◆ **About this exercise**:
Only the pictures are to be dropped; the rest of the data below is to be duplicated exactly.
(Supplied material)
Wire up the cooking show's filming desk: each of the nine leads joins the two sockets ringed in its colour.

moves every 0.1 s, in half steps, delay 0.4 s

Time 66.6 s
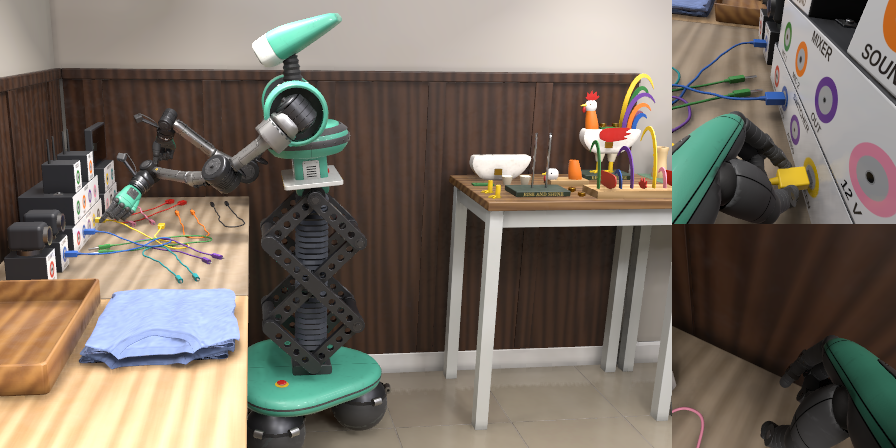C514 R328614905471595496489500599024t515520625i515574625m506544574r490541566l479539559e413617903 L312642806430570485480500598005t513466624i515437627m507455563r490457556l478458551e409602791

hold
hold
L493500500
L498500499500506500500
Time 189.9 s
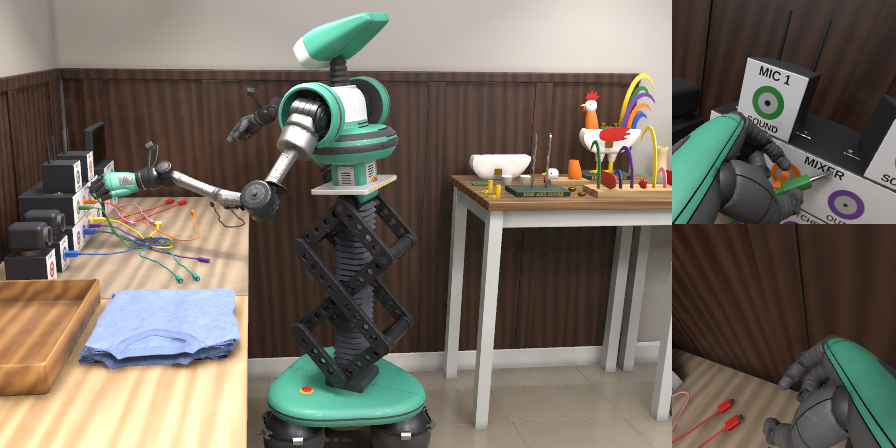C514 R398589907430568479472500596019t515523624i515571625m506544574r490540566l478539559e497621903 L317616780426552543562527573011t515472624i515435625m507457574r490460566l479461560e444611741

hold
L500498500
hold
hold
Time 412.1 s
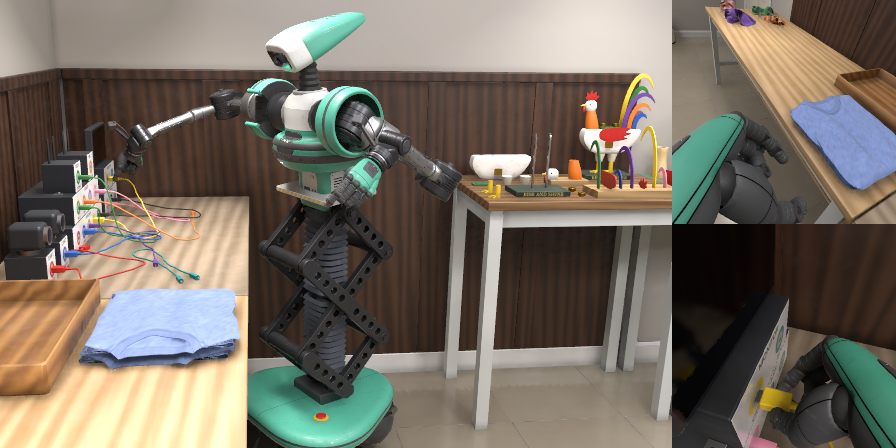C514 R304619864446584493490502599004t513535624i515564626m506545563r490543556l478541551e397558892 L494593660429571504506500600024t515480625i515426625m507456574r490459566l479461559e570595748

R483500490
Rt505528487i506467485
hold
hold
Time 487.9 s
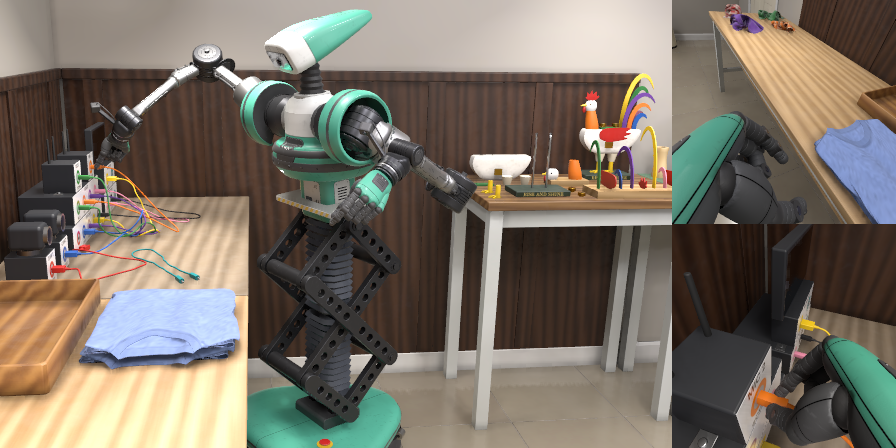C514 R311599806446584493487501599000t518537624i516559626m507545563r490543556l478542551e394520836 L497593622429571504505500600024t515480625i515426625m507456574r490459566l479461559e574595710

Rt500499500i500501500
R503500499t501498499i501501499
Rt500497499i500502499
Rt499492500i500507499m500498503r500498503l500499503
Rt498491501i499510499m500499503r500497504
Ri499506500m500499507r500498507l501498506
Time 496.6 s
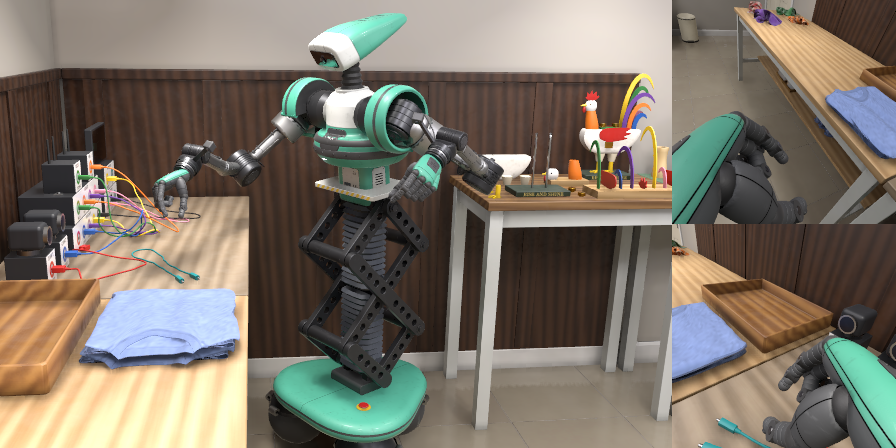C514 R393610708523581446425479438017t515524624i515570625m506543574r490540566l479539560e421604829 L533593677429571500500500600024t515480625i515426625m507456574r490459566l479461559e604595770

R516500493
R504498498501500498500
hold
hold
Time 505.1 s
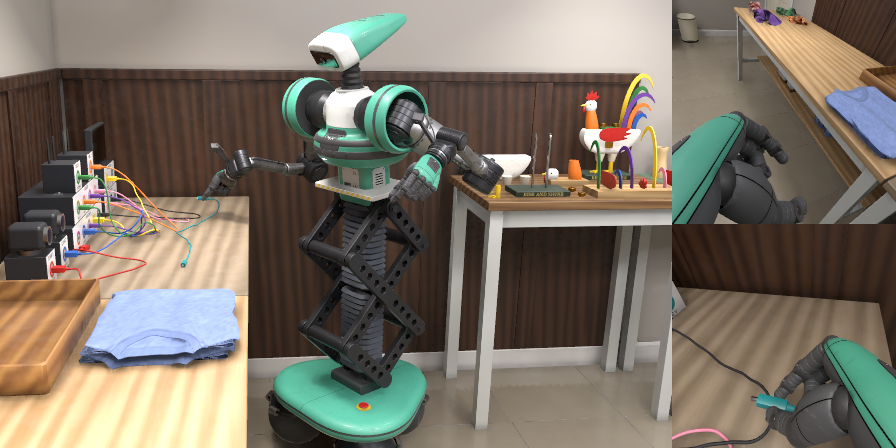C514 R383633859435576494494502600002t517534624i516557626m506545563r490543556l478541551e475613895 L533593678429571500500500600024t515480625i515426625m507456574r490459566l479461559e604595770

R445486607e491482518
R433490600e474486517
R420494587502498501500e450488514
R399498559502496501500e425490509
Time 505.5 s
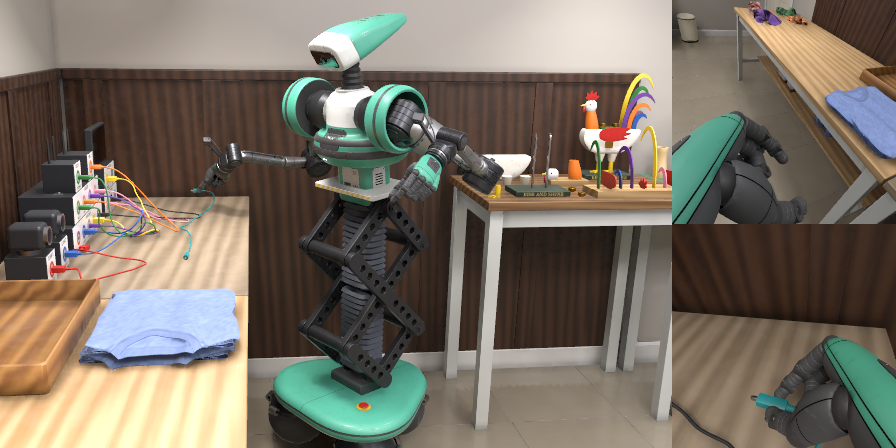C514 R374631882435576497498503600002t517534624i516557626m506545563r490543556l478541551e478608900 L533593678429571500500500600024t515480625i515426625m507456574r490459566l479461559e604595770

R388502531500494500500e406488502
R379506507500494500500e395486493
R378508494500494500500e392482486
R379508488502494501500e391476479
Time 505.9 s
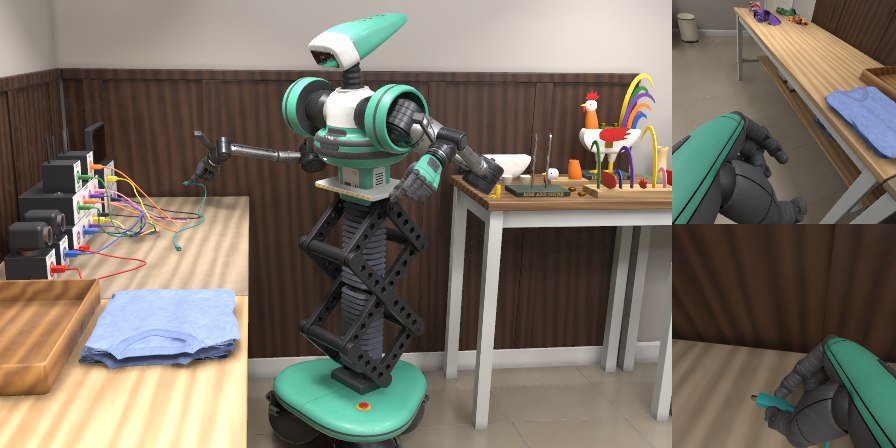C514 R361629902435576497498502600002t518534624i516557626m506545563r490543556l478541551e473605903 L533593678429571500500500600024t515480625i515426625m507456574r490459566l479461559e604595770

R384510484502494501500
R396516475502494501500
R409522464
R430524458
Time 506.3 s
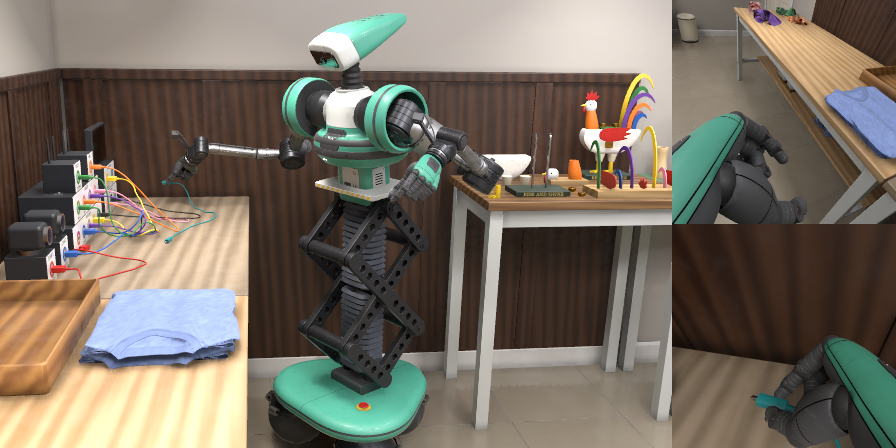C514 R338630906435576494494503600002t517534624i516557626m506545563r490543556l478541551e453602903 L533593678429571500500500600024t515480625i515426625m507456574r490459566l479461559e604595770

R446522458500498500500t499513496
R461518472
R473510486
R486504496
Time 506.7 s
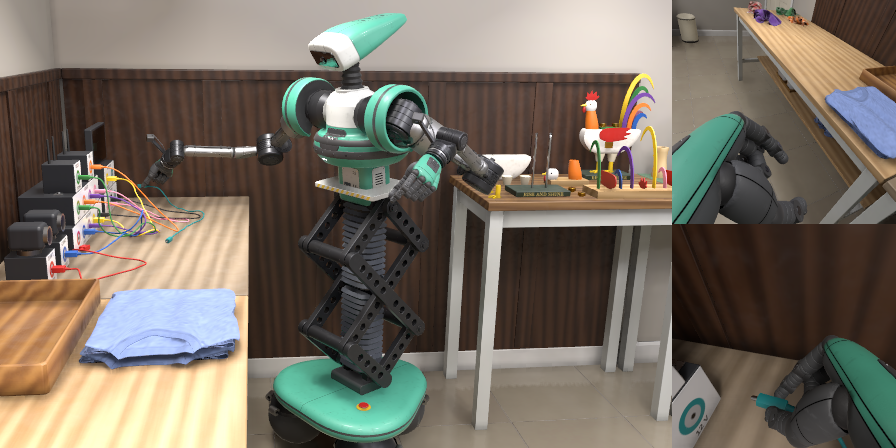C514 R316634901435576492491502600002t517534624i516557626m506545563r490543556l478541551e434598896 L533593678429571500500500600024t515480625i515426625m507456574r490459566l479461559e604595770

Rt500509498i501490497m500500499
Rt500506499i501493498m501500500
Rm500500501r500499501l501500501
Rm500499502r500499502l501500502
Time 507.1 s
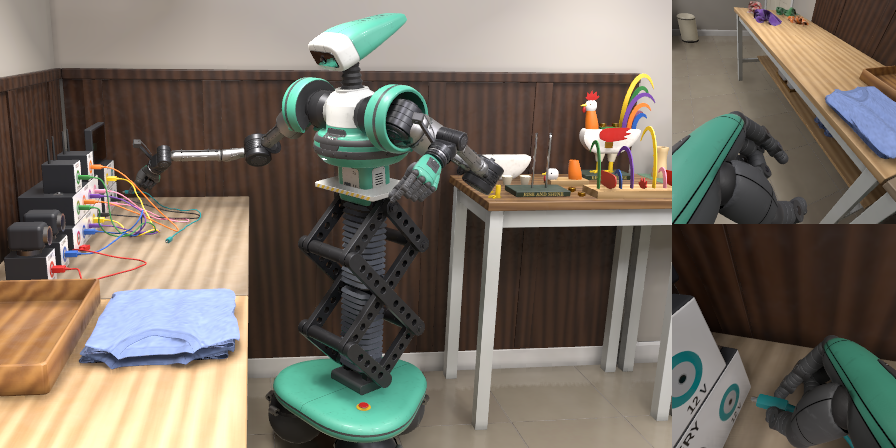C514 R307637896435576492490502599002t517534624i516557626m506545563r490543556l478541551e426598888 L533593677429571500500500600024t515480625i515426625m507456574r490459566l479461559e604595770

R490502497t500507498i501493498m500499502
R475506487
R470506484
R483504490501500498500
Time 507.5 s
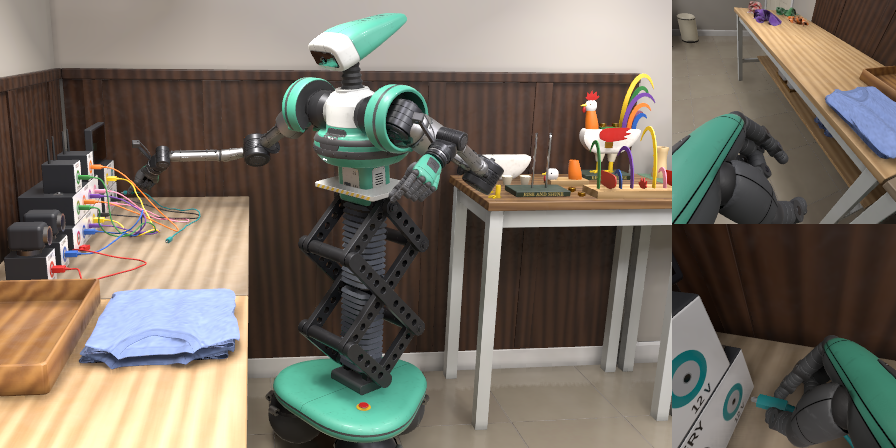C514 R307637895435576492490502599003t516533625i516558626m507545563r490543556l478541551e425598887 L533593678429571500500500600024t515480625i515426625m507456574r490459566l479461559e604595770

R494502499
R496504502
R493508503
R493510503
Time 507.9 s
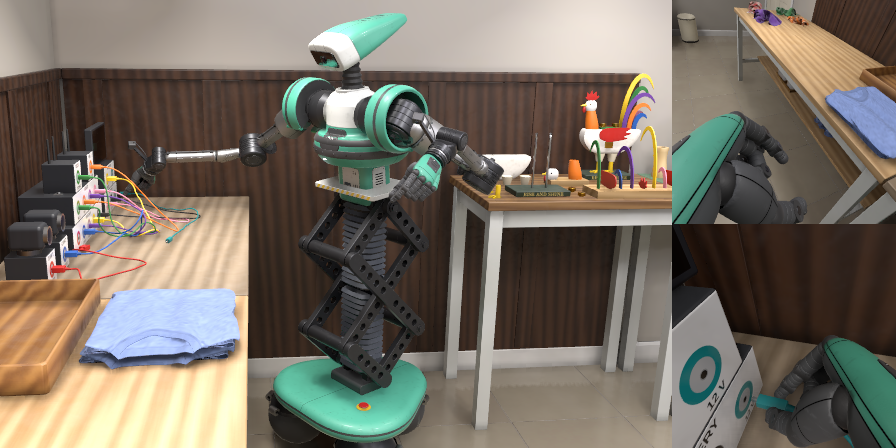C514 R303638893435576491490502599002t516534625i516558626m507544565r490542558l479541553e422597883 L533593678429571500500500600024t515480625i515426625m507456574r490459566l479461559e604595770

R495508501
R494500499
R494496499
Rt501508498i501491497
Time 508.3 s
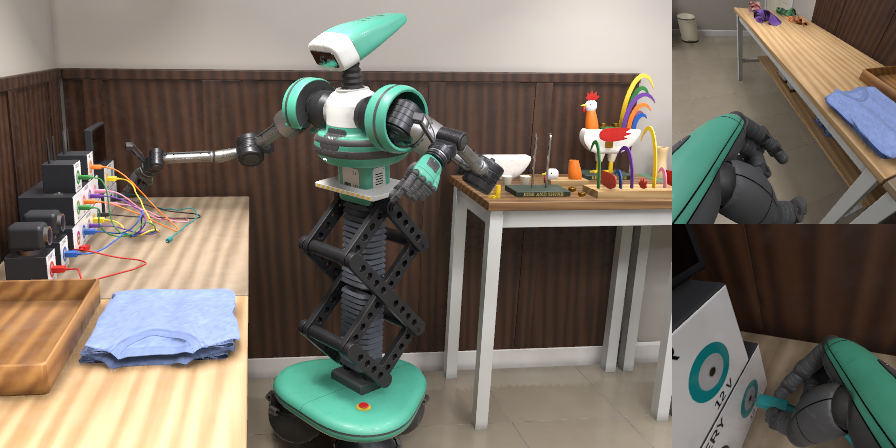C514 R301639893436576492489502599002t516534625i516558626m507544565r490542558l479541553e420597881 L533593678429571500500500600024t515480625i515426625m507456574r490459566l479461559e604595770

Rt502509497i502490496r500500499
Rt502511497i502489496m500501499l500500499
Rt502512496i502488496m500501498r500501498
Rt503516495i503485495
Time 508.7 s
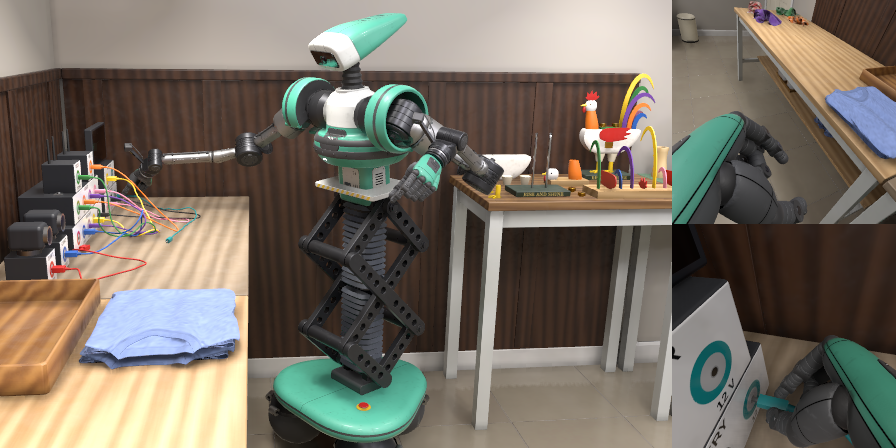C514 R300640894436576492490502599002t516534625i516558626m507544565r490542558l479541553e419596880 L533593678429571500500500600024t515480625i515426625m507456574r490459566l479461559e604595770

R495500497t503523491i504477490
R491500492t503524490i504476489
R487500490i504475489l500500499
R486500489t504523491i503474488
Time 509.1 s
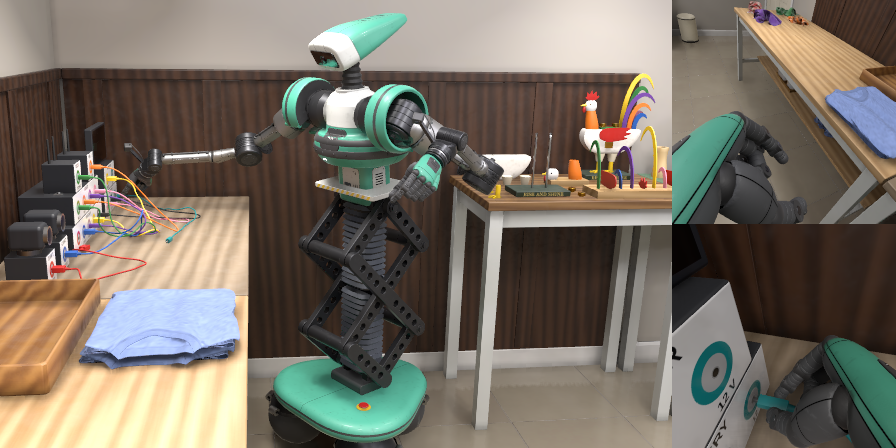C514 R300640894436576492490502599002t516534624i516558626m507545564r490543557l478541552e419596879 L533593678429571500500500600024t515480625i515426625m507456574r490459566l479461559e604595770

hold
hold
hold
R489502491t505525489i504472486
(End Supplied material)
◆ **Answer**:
Wire up the cooking show's filming desk: each of the nine leads joins the two sockets ringed in its colour.

moves every 0.1 s, in half steps, delay 0.4 s

Time 66.6 s
C514 R328614905471595496489500599024t515520625i515574625m506544574r490541566l479539559e413617903 L312642806430570485480500598005t513466624i515437627m507455563r490457556l478458551e409602791

hold
hold
L493500500
L498500499500506500500
Time 189.9 s
C514 R398589907430568479472500596019t515523624i515571625m506544574r490540566l478539559e497621903 L317616780426552543562527573011t515472624i515435625m507457574r490460566l479461560e444611741

hold
L500498500
hold
hold
Time 412.1 s
C514 R304619864446584493490502599004t513535624i515564626m506545563r490543556l478541551e397558892 L494593660429571504506500600024t515480625i515426625m507456574r490459566l479461559e570595748

R483500490
Rt505528487i506467485
hold
hold
Time 487.9 s
C514 R311599806446584493487501599000t518537624i516559626m507545563r490543556l478542551e394520836 L497593622429571504505500600024t515480625i515426625m507456574r490459566l479461559e574595710

Rt500499500i500501500
R503500499t501498499i501501499
Rt500497499i500502499
Rt499492500i500507499m500498503r500498503l500499503
Rt498491501i499510499m500499503r500497504
Ri499506500m500499507r500498507l501498506
Time 496.6 s
C514 R393610708523581446425479438017t515524624i515570625m506543574r490540566l479539560e421604829 L533593677429571500500500600024t515480625i515426625m507456574r490459566l479461559e604595770

R516500493
R504498498501500498500
hold
hold
Time 505.1 s
C514 R383633859435576494494502600002t517534624i516557626m506545563r490543556l478541551e475613895 L533593678429571500500500600024t515480625i515426625m507456574r490459566l479461559e604595770

R445486607e491482518
R433490600e474486517
R420494587502498501500e450488514
R399498559502496501500e425490509
Time 505.5 s
C514 R374631882435576497498503600002t517534624i516557626m506545563r490543556l478541551e478608900 L533593678429571500500500600024t515480625i515426625m507456574r490459566l479461559e604595770

R388502531500494500500e406488502
R379506507500494500500e395486493
R378508494500494500500e392482486
R379508488502494501500e391476479
Time 505.9 s
C514 R361629902435576497498502600002t518534624i516557626m506545563r490543556l478541551e473605903 L533593678429571500500500600024t515480625i515426625m507456574r490459566l479461559e604595770

R384510484502494501500
R396516475502494501500
R409522464
R430524458
Time 506.3 s
C514 R338630906435576494494503600002t517534624i516557626m506545563r490543556l478541551e453602903 L533593678429571500500500600024t515480625i515426625m507456574r490459566l479461559e604595770

R446522458500498500500t499513496
R461518472
R473510486
R486504496
Time 506.7 s
C514 R316634901435576492491502600002t517534624i516557626m506545563r490543556l478541551e434598896 L533593678429571500500500600024t515480625i515426625m507456574r490459566l479461559e604595770

Rt500509498i501490497m500500499
Rt500506499i501493498m501500500
Rm500500501r500499501l501500501
Rm500499502r500499502l501500502
Time 507.1 s
C514 R307637896435576492490502599002t517534624i516557626m506545563r490543556l478541551e426598888 L533593677429571500500500600024t515480625i515426625m507456574r490459566l479461559e604595770

R490502497t500507498i501493498m500499502
R475506487
R470506484
R483504490501500498500
Time 507.5 s
C514 R307637895435576492490502599003t516533625i516558626m507545563r490543556l478541551e425598887 L533593678429571500500500600024t515480625i515426625m507456574r490459566l479461559e604595770

R494502499
R496504502
R493508503
R493510503
Time 507.9 s
C514 R303638893435576491490502599002t516534625i516558626m507544565r490542558l479541553e422597883 L533593678429571500500500600024t515480625i515426625m507456574r490459566l479461559e604595770

R495508501
R494500499
R494496499
Rt501508498i501491497
Time 508.3 s
C514 R301639893436576492489502599002t516534625i516558626m507544565r490542558l479541553e420597881 L533593678429571500500500600024t515480625i515426625m507456574r490459566l479461559e604595770

Rt502509497i502490496r500500499
Rt502511497i502489496m500501499l500500499
Rt502512496i502488496m500501498r500501498
Rt503516495i503485495
Time 508.7 s
C514 R300640894436576492490502599002t516534625i516558626m507544565r490542558l479541553e419596880 L533593678429571500500500600024t515480625i515426625m507456574r490459566l479461559e604595770

R495500497t503523491i504477490
R491500492t503524490i504476489
R487500490i504475489l500500499
R486500489t504523491i503474488
Time 509.1 s
C514 R300640894436576492490502599002t516534624i516558626m507545564r490543557l478541552e419596879 L533593678429571500500500600024t515480625i515426625m507456574r490459566l479461559e604595770

hold
hold
hold
R489502491t505525489i504472486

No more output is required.